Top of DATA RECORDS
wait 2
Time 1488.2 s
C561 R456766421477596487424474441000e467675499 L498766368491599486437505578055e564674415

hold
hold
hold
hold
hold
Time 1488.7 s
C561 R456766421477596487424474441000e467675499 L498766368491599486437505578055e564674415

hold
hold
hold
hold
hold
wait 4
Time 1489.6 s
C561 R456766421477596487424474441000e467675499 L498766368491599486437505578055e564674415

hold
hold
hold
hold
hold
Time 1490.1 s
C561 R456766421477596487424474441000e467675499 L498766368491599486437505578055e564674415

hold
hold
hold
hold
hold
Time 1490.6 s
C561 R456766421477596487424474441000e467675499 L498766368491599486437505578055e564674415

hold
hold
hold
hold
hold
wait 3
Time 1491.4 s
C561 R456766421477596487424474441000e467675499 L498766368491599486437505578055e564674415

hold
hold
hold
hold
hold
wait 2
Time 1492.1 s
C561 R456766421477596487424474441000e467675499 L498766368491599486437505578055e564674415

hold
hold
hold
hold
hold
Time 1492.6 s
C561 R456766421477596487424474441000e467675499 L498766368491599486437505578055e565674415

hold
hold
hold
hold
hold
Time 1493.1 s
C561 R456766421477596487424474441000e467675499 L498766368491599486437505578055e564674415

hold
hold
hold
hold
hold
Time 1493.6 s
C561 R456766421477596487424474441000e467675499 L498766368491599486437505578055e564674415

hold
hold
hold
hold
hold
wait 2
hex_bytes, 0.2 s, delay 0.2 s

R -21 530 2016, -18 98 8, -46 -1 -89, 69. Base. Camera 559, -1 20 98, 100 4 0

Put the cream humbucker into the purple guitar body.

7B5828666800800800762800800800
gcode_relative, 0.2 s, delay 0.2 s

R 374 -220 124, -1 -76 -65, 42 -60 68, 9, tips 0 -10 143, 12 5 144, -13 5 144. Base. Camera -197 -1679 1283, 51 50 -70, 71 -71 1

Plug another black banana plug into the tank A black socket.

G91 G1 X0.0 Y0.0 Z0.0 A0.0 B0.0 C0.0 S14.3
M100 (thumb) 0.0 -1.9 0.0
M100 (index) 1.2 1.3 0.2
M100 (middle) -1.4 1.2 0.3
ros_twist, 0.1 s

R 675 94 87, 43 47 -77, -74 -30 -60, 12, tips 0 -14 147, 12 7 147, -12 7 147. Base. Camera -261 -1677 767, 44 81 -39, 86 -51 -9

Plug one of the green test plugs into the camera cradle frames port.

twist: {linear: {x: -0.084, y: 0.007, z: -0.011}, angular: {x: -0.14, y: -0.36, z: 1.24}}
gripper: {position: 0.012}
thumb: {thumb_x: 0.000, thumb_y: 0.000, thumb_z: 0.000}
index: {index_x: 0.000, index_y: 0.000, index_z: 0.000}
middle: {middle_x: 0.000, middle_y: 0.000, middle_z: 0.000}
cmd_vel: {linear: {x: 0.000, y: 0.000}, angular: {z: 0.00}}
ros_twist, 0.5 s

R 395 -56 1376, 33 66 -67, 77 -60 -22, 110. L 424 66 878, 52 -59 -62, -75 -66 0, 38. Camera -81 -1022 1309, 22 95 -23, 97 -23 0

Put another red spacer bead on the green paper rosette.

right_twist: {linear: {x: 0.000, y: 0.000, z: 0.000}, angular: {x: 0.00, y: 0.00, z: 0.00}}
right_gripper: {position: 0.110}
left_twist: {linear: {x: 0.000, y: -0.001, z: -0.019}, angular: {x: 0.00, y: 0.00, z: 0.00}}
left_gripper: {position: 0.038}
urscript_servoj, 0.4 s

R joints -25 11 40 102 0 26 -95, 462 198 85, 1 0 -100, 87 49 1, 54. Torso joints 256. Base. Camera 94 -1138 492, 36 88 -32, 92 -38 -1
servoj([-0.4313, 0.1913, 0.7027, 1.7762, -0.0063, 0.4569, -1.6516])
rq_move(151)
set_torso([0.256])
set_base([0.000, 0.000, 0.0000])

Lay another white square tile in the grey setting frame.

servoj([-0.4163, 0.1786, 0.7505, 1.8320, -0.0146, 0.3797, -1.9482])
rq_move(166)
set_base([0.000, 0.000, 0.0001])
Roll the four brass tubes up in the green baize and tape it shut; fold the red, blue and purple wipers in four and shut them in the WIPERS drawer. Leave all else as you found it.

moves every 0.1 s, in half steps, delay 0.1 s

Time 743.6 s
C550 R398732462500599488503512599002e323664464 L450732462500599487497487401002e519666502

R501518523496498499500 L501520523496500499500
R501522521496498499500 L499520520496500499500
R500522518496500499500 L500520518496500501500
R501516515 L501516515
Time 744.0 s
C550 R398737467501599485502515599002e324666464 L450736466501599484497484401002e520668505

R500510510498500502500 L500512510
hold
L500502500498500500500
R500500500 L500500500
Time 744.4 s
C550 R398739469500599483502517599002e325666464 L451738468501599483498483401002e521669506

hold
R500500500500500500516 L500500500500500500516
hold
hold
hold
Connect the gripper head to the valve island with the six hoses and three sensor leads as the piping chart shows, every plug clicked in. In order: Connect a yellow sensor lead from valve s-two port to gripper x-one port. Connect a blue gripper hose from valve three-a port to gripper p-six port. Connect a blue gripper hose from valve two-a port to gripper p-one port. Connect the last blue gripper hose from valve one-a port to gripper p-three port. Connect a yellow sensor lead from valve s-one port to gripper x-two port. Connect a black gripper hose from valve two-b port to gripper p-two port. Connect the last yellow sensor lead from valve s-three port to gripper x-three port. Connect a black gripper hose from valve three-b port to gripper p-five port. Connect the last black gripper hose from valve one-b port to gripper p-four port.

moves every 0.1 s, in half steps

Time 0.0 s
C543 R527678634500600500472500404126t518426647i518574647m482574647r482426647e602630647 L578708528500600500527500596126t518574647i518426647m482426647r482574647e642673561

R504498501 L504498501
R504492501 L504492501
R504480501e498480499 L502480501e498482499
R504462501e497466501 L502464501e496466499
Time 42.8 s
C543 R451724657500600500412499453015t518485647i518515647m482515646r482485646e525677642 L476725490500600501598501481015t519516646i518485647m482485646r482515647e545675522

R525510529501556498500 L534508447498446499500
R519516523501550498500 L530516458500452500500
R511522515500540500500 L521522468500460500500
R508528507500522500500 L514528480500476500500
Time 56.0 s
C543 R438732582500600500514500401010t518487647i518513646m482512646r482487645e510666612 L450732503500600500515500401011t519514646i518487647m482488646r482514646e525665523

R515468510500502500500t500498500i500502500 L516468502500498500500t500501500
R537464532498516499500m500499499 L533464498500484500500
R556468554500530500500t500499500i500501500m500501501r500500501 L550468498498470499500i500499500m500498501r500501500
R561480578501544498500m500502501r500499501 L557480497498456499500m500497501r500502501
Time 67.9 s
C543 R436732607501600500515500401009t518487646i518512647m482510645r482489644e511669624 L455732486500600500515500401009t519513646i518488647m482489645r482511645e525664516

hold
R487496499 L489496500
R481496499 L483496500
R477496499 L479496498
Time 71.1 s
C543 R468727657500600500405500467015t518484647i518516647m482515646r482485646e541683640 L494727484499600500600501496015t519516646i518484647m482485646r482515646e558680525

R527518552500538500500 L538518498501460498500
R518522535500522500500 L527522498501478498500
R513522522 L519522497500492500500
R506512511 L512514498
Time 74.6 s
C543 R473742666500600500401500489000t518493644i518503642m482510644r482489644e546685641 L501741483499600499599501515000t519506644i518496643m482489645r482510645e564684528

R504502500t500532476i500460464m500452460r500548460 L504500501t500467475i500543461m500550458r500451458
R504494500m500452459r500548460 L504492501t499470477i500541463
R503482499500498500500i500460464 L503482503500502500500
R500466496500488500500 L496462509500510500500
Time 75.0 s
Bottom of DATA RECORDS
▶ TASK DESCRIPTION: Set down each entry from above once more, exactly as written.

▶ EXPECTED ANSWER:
wait 2
Time 1488.2 s
C561 R456766421477596487424474441000e467675499 L498766368491599486437505578055e564674415

hold
hold
hold
hold
hold
Time 1488.7 s
C561 R456766421477596487424474441000e467675499 L498766368491599486437505578055e564674415

hold
hold
hold
hold
hold
wait 4
Time 1489.6 s
C561 R456766421477596487424474441000e467675499 L498766368491599486437505578055e564674415

hold
hold
hold
hold
hold
Time 1490.1 s
C561 R456766421477596487424474441000e467675499 L498766368491599486437505578055e564674415

hold
hold
hold
hold
hold
Time 1490.6 s
C561 R456766421477596487424474441000e467675499 L498766368491599486437505578055e564674415

hold
hold
hold
hold
hold
wait 3
Time 1491.4 s
C561 R456766421477596487424474441000e467675499 L498766368491599486437505578055e564674415

hold
hold
hold
hold
hold
wait 2
Time 1492.1 s
C561 R456766421477596487424474441000e467675499 L498766368491599486437505578055e564674415

hold
hold
hold
hold
hold
Time 1492.6 s
C561 R456766421477596487424474441000e467675499 L498766368491599486437505578055e565674415

hold
hold
hold
hold
hold
Time 1493.1 s
C561 R456766421477596487424474441000e467675499 L498766368491599486437505578055e564674415

hold
hold
hold
hold
hold
Time 1493.6 s
C561 R456766421477596487424474441000e467675499 L498766368491599486437505578055e564674415

hold
hold
hold
hold
hold
wait 2
hex_bytes, 0.2 s, delay 0.2 s

R -21 530 2016, -18 98 8, -46 -1 -89, 69. Base. Camera 559, -1 20 98, 100 4 0

Put the cream humbucker into the purple guitar body.

7B5828666800800800762800800800
gcode_relative, 0.2 s, delay 0.2 s

R 374 -220 124, -1 -76 -65, 42 -60 68, 9, tips 0 -10 143, 12 5 144, -13 5 144. Base. Camera -197 -1679 1283, 51 50 -70, 71 -71 1

Plug another black banana plug into the tank A black socket.

G91 G1 X0.0 Y0.0 Z0.0 A0.0 B0.0 C0.0 S14.3
M100 (thumb) 0.0 -1.9 0.0
M100 (index) 1.2 1.3 0.2
M100 (middle) -1.4 1.2 0.3
ros_twist, 0.1 s

R 675 94 87, 43 47 -77, -74 -30 -60, 12, tips 0 -14 147, 12 7 147, -12 7 147. Base. Camera -261 -1677 767, 44 81 -39, 86 -51 -9

Plug one of the green test plugs into the camera cradle frames port.

twist: {linear: {x: -0.084, y: 0.007, z: -0.011}, angular: {x: -0.14, y: -0.36, z: 1.24}}
gripper: {position: 0.012}
thumb: {thumb_x: 0.000, thumb_y: 0.000, thumb_z: 0.000}
index: {index_x: 0.000, index_y: 0.000, index_z: 0.000}
middle: {middle_x: 0.000, middle_y: 0.000, middle_z: 0.000}
cmd_vel: {linear: {x: 0.000, y: 0.000}, angular: {z: 0.00}}
ros_twist, 0.5 s

R 395 -56 1376, 33 66 -67, 77 -60 -22, 110. L 424 66 878, 52 -59 -62, -75 -66 0, 38. Camera -81 -1022 1309, 22 95 -23, 97 -23 0

Put another red spacer bead on the green paper rosette.

right_twist: {linear: {x: 0.000, y: 0.000, z: 0.000}, angular: {x: 0.00, y: 0.00, z: 0.00}}
right_gripper: {position: 0.110}
left_twist: {linear: {x: 0.000, y: -0.001, z: -0.019}, angular: {x: 0.00, y: 0.00, z: 0.00}}
left_gripper: {position: 0.038}
urscript_servoj, 0.4 s

R joints -25 11 40 102 0 26 -95, 462 198 85, 1 0 -100, 87 49 1, 54. Torso joints 256. Base. Camera 94 -1138 492, 36 88 -32, 92 -38 -1
servoj([-0.4313, 0.1913, 0.7027, 1.7762, -0.0063, 0.4569, -1.6516])
rq_move(151)
set_torso([0.256])
set_base([0.000, 0.000, 0.0000])

Lay another white square tile in the grey setting frame.

servoj([-0.4163, 0.1786, 0.7505, 1.8320, -0.0146, 0.3797, -1.9482])
rq_move(166)
set_base([0.000, 0.000, 0.0001])
Roll the four brass tubes up in the green baize and tape it shut; fold the red, blue and purple wipers in four and shut them in the WIPERS drawer. Leave all else as you found it.

moves every 0.1 s, in half steps, delay 0.1 s

Time 743.6 s
C550 R398732462500599488503512599002e323664464 L450732462500599487497487401002e519666502

R501518523496498499500 L501520523496500499500
R501522521496498499500 L499520520496500499500
R500522518496500499500 L500520518496500501500
R501516515 L501516515
Time 744.0 s
C550 R398737467501599485502515599002e324666464 L450736466501599484497484401002e520668505

R500510510498500502500 L500512510
hold
L500502500498500500500
R500500500 L500500500
Time 744.4 s
C550 R398739469500599483502517599002e325666464 L451738468501599483498483401002e521669506

hold
R500500500500500500516 L500500500500500500516
hold
hold
hold
Connect the gripper head to the valve island with the six hoses and three sensor leads as the piping chart shows, every plug clicked in. In order: Connect a yellow sensor lead from valve s-two port to gripper x-one port. Connect a blue gripper hose from valve three-a port to gripper p-six port. Connect a blue gripper hose from valve two-a port to gripper p-one port. Connect the last blue gripper hose from valve one-a port to gripper p-three port. Connect a yellow sensor lead from valve s-one port to gripper x-two port. Connect a black gripper hose from valve two-b port to gripper p-two port. Connect the last yellow sensor lead from valve s-three port to gripper x-three port. Connect a black gripper hose from valve three-b port to gripper p-five port. Connect the last black gripper hose from valve one-b port to gripper p-four port.

moves every 0.1 s, in half steps

Time 0.0 s
C543 R527678634500600500472500404126t518426647i518574647m482574647r482426647e602630647 L578708528500600500527500596126t518574647i518426647m482426647r482574647e642673561

R504498501 L504498501
R504492501 L504492501
R504480501e498480499 L502480501e498482499
R504462501e497466501 L502464501e496466499
Time 42.8 s
C543 R451724657500600500412499453015t518485647i518515647m482515646r482485646e525677642 L476725490500600501598501481015t519516646i518485647m482485646r482515647e545675522

R525510529501556498500 L534508447498446499500
R519516523501550498500 L530516458500452500500
R511522515500540500500 L521522468500460500500
R508528507500522500500 L514528480500476500500
Time 56.0 s
C543 R438732582500600500514500401010t518487647i518513646m482512646r482487645e510666612 L450732503500600500515500401011t519514646i518487647m482488646r482514646e525665523

R515468510500502500500t500498500i500502500 L516468502500498500500t500501500
R537464532498516499500m500499499 L533464498500484500500
R556468554500530500500t500499500i500501500m500501501r500500501 L550468498498470499500i500499500m500498501r500501500
R561480578501544498500m500502501r500499501 L557480497498456499500m500497501r500502501
Time 67.9 s
C543 R436732607501600500515500401009t518487646i518512647m482510645r482489644e511669624 L455732486500600500515500401009t519513646i518488647m482489645r482511645e525664516

hold
R487496499 L489496500
R481496499 L483496500
R477496499 L479496498
Time 71.1 s
C543 R468727657500600500405500467015t518484647i518516647m482515646r482485646e541683640 L494727484499600500600501496015t519516646i518484647m482485646r482515646e558680525

R527518552500538500500 L538518498501460498500
R518522535500522500500 L527522498501478498500
R513522522 L519522497500492500500
R506512511 L512514498
Time 74.6 s
C543 R473742666500600500401500489000t518493644i518503642m482510644r482489644e546685641 L501741483499600499599501515000t519506644i518496643m482489645r482510645e564684528

R504502500t500532476i500460464m500452460r500548460 L504500501t500467475i500543461m500550458r500451458
R504494500m500452459r500548460 L504492501t499470477i500541463
R503482499500498500500i500460464 L503482503500502500500
R500466496500488500500 L496462509500510500500
Time 75.0 s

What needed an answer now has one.